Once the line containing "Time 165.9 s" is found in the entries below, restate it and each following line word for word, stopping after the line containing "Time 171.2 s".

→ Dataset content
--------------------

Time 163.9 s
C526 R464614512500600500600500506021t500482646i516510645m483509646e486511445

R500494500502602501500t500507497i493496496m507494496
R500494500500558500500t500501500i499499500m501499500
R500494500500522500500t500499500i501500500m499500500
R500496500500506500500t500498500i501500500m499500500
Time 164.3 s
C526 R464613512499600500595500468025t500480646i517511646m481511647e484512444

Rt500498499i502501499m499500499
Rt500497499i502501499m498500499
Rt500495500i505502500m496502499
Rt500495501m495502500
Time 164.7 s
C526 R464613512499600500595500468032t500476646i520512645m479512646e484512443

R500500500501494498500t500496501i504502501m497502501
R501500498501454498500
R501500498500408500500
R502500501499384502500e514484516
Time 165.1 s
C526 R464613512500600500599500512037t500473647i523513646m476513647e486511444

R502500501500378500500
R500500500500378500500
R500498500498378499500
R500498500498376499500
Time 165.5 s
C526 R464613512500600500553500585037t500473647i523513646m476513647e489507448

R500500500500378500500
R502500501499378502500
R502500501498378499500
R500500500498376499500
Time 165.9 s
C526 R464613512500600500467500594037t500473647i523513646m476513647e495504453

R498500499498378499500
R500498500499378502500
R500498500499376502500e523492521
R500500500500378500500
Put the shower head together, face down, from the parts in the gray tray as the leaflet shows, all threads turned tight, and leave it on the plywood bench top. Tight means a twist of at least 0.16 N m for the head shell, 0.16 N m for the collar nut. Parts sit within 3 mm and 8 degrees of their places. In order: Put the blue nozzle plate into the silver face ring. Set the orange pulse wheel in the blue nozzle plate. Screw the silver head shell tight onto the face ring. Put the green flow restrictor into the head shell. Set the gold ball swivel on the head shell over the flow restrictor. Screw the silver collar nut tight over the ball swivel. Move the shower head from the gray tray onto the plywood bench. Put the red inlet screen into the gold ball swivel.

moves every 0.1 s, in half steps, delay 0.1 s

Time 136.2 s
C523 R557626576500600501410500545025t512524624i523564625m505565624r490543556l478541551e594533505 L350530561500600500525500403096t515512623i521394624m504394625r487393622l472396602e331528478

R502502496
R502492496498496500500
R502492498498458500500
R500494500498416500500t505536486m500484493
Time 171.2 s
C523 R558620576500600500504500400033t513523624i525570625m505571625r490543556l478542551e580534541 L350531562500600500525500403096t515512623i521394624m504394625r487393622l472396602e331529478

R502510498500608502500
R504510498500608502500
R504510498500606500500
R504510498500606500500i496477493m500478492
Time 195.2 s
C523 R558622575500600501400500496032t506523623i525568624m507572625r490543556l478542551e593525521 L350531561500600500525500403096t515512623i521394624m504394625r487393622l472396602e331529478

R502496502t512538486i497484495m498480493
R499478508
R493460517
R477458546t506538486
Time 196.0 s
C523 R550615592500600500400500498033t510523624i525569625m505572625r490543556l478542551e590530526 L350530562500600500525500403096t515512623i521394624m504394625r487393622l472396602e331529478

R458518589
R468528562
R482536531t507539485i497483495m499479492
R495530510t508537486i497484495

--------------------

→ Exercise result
Time 165.9 s
C526 R464613512500600500467500594037t500473647i523513646m476513647e495504453

R498500499498378499500
R500498500499378502500
R500498500499376502500e523492521
R500500500500378500500
Put the shower head together, face down, from the parts in the gray tray as the leaflet shows, all threads turned tight, and leave it on the plywood bench top. Tight means a twist of at least 0.16 N m for the head shell, 0.16 N m for the collar nut. Parts sit within 3 mm and 8 degrees of their places. In order: Put the blue nozzle plate into the silver face ring. Set the orange pulse wheel in the blue nozzle plate. Screw the silver head shell tight onto the face ring. Put the green flow restrictor into the head shell. Set the gold ball swivel on the head shell over the flow restrictor. Screw the silver collar nut tight over the ball swivel. Move the shower head from the gray tray onto the plywood bench. Put the red inlet screen into the gold ball swivel.

moves every 0.1 s, in half steps, delay 0.1 s

Time 136.2 s
C523 R557626576500600501410500545025t512524624i523564625m505565624r490543556l478541551e594533505 L350530561500600500525500403096t515512623i521394624m504394625r487393622l472396602e331528478

R502502496
R502492496498496500500
R502492498498458500500
R500494500498416500500t505536486m500484493
Time 171.2 s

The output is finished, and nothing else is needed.